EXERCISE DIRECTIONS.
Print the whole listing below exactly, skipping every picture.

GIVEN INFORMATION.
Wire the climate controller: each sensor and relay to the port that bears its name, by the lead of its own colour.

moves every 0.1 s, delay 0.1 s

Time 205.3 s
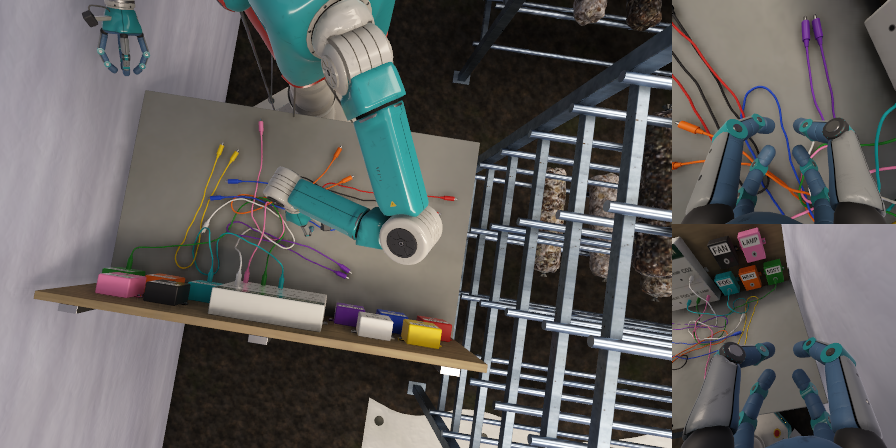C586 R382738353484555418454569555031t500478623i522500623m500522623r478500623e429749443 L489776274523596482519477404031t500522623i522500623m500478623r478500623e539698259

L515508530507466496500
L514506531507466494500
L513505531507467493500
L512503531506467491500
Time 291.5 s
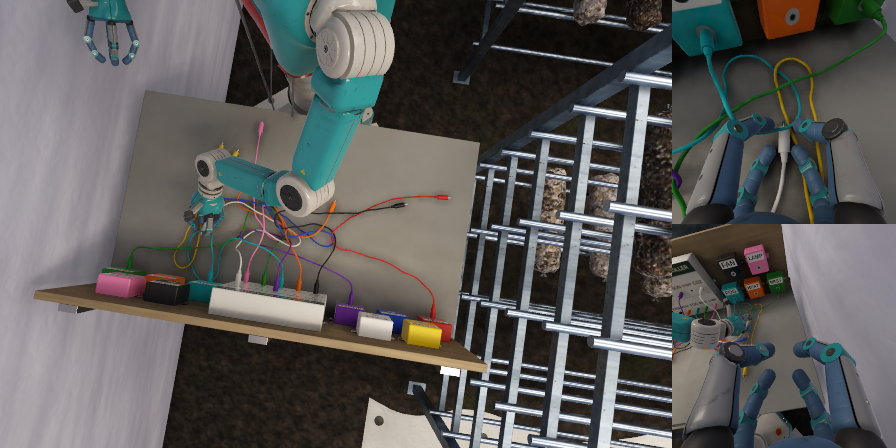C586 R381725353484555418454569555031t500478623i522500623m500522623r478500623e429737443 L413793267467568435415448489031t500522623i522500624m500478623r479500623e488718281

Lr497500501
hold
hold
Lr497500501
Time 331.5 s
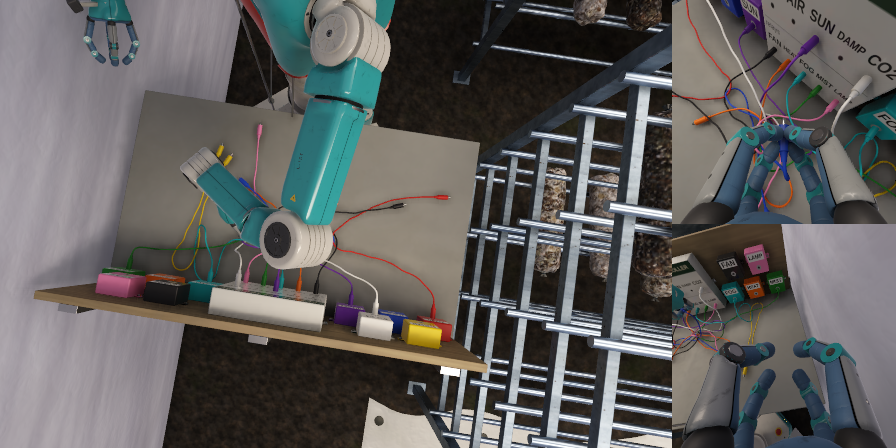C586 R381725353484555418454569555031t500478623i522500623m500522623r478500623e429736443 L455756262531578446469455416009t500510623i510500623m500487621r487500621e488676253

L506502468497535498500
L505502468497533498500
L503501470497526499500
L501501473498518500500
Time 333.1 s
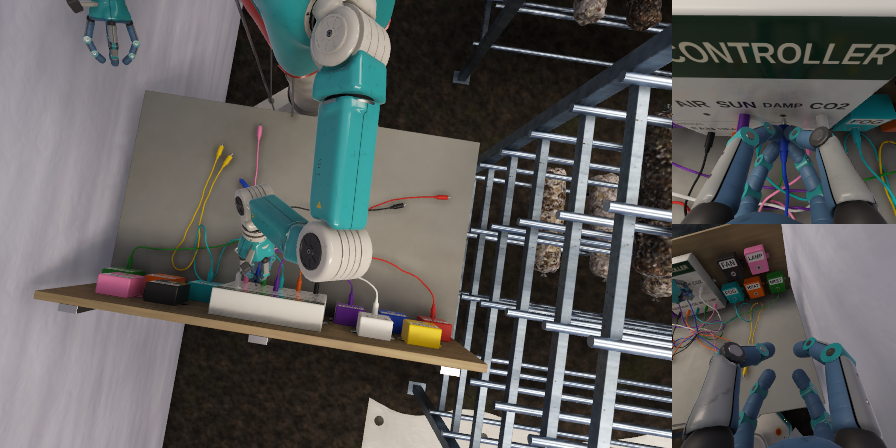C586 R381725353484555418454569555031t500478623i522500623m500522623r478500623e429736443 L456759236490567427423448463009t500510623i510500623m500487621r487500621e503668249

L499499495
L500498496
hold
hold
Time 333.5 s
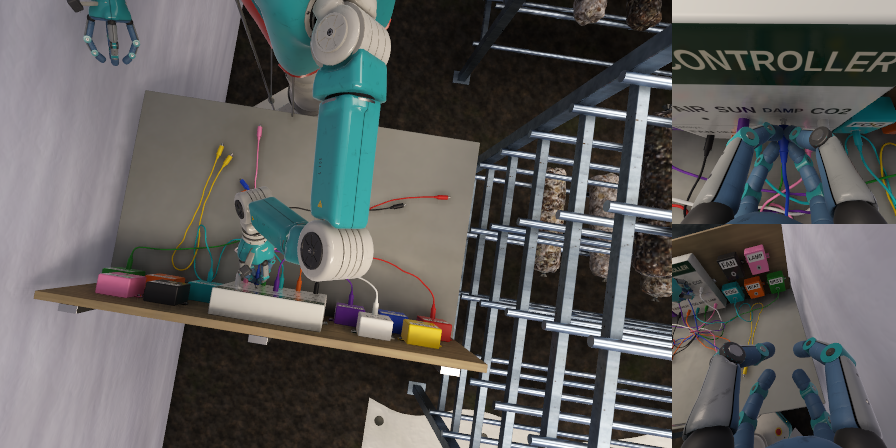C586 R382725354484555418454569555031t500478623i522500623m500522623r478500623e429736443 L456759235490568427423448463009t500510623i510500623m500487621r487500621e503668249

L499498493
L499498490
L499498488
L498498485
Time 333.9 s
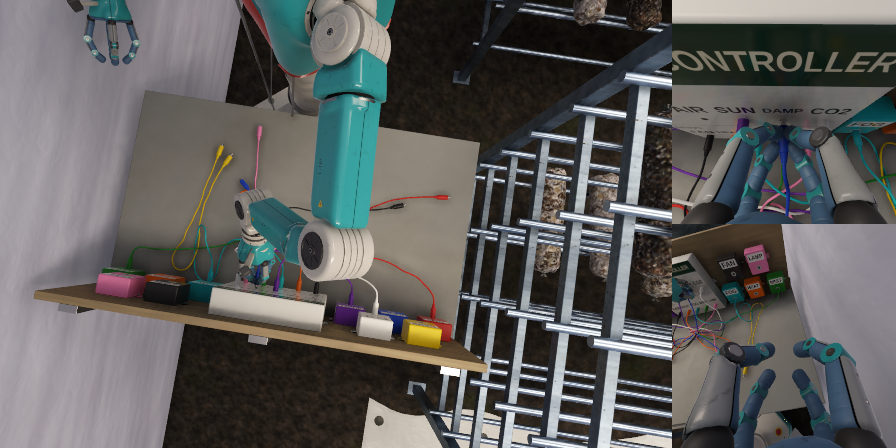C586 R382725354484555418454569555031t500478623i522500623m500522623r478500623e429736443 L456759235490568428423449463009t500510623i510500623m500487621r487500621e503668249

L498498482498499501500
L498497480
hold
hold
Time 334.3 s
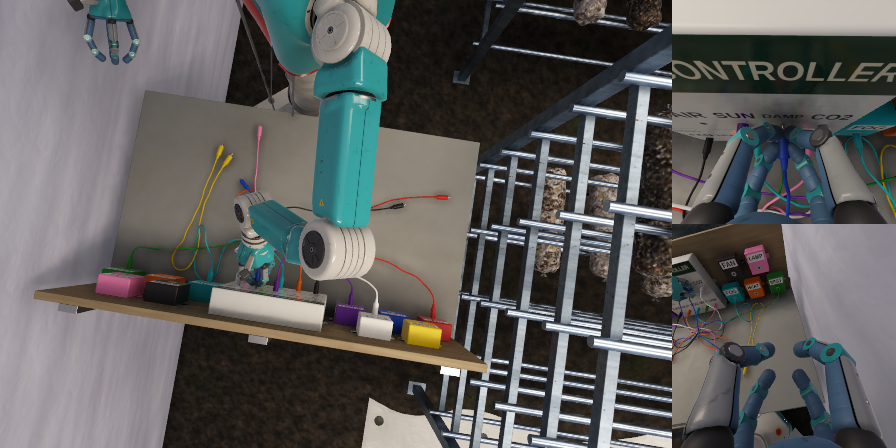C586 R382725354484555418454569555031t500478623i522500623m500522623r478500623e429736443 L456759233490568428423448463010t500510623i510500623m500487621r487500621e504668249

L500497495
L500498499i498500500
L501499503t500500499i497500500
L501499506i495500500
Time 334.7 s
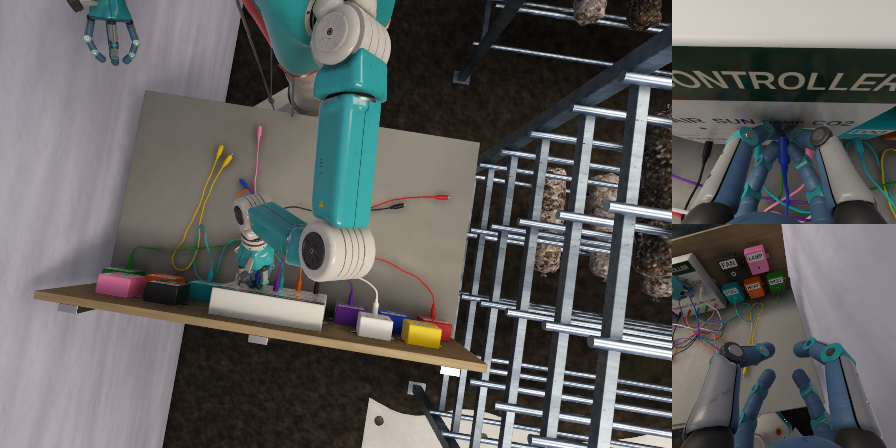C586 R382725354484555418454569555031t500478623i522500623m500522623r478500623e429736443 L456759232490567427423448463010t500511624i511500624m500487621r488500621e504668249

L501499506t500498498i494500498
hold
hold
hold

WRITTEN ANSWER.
Wire the climate controller: each sensor and relay to the port that bears its name, by the lead of its own colour.

moves every 0.1 s, delay 0.1 s

Time 205.3 s
C586 R382738353484555418454569555031t500478623i522500623m500522623r478500623e429749443 L489776274523596482519477404031t500522623i522500623m500478623r478500623e539698259

L515508530507466496500
L514506531507466494500
L513505531507467493500
L512503531506467491500
Time 291.5 s
C586 R381725353484555418454569555031t500478623i522500623m500522623r478500623e429737443 L413793267467568435415448489031t500522623i522500624m500478623r479500623e488718281

Lr497500501
hold
hold
Lr497500501
Time 331.5 s
C586 R381725353484555418454569555031t500478623i522500623m500522623r478500623e429736443 L455756262531578446469455416009t500510623i510500623m500487621r487500621e488676253

L506502468497535498500
L505502468497533498500
L503501470497526499500
L501501473498518500500
Time 333.1 s
C586 R381725353484555418454569555031t500478623i522500623m500522623r478500623e429736443 L456759236490567427423448463009t500510623i510500623m500487621r487500621e503668249

L499499495
L500498496
hold
hold
Time 333.5 s
C586 R382725354484555418454569555031t500478623i522500623m500522623r478500623e429736443 L456759235490568427423448463009t500510623i510500623m500487621r487500621e503668249

L499498493
L499498490
L499498488
L498498485
Time 333.9 s
C586 R382725354484555418454569555031t500478623i522500623m500522623r478500623e429736443 L456759235490568428423449463009t500510623i510500623m500487621r487500621e503668249

L498498482498499501500
L498497480
hold
hold
Time 334.3 s
C586 R382725354484555418454569555031t500478623i522500623m500522623r478500623e429736443 L456759233490568428423448463010t500510623i510500623m500487621r487500621e504668249

L500497495
L500498499i498500500
L501499503t500500499i497500500
L501499506i495500500
Time 334.7 s
C586 R382725354484555418454569555031t500478623i522500623m500522623r478500623e429736443 L456759232490567427423448463010t500511624i511500624m500487621r488500621e504668249

L501499506t500498498i494500498
hold
hold
hold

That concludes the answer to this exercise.